P. S. This website is not allowing me to upload the .zip file ("The following error occurred: A server error occurred. Please try again later.") I'll try again much later tonight or early tomorrow morning.
 
And Charles, the reason you don't understand what the batch file is trying to do is because the one I'm working with at the moment (the one that just tried to verify that the entire HTML file was contained in an environment variable) isn't doing anything even close to what the final batch file is intended to do: Parse the HTML of possibly many different web pages to extract some specific data and then correlate that data between the different web pages. The batch file we've been talking about is just an early step along the way: verifying that the entire HTML file is actually contained in the environment variable from where it can be parsed (using @Index, primarily). However, being able to dump data along the way is an (essential! because I'm such a screw-up at this stage in my life) step in being able to verify that the batch-file-so-far is doing what I intend it to do at any given point.

- Dan
 
And Charles, the reason you don't understand what the batch file is trying to do is because the one I'm working with at the moment (the one that just tried to verify that the entire HTML file was contained in an environment variable) isn't doing anything even close to what the final batch file is intended to do: Parse the HTML of possibly many different web pages to extract some specific data and then correlate that data between the different web pages. The batch file we've been talking about is just an early step along the way: verifying that the entire HTML file is actually contained in the environment variable from where it can be parsed (using @Index, primarily). However, being able to dump data along the way is an (essential! because I'm such a screw-up at this stage in my life) step in being able to verify that the batch-file-so-far is doing what I intend it to do at any given point.

- Dan
Lotsa luck! What happens when you run into a file that's bigger than 32,767 bytes? Such a file won't fit in an environment variable.
 
Vince,

That could certainly be a valid concern which I'd already thought about, but doesn't seem to be. The largest such file I've found so far is about 28K, and, since there's very little size variation (the smallest I've seen so far is about 27K), it's doubtful that that will ever happen. And even if it does, assuming that the file is truncated at 32K, it won't matter at all because what I'm looking for is no more than about halfway into each file. And lastly, 100% accuracy, while certainly preferable, is not really needed in this application, 90% would pretty much be good enough.

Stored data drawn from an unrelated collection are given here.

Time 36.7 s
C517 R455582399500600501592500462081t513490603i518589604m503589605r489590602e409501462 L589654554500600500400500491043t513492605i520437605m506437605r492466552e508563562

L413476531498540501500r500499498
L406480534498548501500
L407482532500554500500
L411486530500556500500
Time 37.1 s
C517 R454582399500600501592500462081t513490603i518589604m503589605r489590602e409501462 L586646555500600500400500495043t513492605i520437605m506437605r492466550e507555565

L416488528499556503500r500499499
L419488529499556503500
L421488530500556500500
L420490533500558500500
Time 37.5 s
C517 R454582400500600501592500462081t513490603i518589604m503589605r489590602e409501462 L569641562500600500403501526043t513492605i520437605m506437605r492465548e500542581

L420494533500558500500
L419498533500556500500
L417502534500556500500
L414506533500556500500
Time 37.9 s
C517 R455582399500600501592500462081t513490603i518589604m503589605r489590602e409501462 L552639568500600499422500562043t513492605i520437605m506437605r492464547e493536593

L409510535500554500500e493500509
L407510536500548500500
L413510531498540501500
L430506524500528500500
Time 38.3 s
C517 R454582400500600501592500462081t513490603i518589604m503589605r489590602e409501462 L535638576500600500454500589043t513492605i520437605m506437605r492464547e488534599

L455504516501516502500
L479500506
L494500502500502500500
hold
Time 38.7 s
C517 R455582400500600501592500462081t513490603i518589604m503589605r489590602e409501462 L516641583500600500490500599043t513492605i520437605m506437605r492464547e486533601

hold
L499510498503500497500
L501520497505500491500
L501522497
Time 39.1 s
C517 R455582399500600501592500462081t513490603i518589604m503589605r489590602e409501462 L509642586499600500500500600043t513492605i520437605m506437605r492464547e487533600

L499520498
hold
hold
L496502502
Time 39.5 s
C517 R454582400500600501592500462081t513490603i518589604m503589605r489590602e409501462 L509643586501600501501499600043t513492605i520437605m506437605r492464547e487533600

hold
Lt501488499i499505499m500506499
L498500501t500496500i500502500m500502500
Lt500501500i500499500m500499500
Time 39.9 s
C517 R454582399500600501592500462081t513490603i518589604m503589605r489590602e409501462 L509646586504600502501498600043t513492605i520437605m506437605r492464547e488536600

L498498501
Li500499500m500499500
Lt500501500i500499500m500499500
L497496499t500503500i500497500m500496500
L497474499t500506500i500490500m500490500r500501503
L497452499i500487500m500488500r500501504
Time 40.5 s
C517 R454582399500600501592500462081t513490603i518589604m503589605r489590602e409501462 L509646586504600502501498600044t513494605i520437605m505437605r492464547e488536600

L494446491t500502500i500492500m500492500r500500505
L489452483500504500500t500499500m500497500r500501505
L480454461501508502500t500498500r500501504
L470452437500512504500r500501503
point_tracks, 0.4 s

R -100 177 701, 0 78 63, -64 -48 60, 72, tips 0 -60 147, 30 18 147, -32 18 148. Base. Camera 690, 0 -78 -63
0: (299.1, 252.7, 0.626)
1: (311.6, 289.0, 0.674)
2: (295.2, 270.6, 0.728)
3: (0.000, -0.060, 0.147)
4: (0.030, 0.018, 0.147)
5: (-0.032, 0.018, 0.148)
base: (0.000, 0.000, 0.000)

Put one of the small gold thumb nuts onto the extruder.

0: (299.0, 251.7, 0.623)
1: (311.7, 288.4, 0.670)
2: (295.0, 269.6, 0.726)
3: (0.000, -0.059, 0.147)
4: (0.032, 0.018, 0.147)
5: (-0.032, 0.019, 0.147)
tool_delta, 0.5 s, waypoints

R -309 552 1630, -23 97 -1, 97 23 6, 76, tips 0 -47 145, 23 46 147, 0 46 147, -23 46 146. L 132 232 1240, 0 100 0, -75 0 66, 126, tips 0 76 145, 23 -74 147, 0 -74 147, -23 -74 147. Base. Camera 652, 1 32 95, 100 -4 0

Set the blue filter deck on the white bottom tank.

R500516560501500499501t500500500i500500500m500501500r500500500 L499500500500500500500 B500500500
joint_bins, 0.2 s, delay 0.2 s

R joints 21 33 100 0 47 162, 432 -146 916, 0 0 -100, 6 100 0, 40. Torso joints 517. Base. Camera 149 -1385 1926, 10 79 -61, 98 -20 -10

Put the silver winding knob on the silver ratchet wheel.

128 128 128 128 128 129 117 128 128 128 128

But thank you for thinking about it.

And I still can't upload the file ("A server error has occurred.). But if anyone's curious/interested (which I tend to doubt ;)), you can get the page in question from http://www.starpulse.com/Music/Iron_&_Wine/MusicRelations/.

- Dan
 
Well, guys, it's become completely academic as of this point because I have, in fact, written and tested a C++ program to do the parsing of the web page(s). At this point it would seem that this would only be of interest to Rex because it's clearly an unexpected piping error as far as I can tell. But thanks to all of you who contributed to this thread! :)

- Dan
 
Well, thank you guys (I think!;)). You've just proved that there is something wrong with my system. (64-bit Windows on a new computer as delivered from the manufacturer with virtually no "customization" of any kind, not even very many non-mainstream non-Microsoft apps). But again, I've done it in C++ (which works) so it's now irrelevant other than wasting mine and several other people's time. Sorry!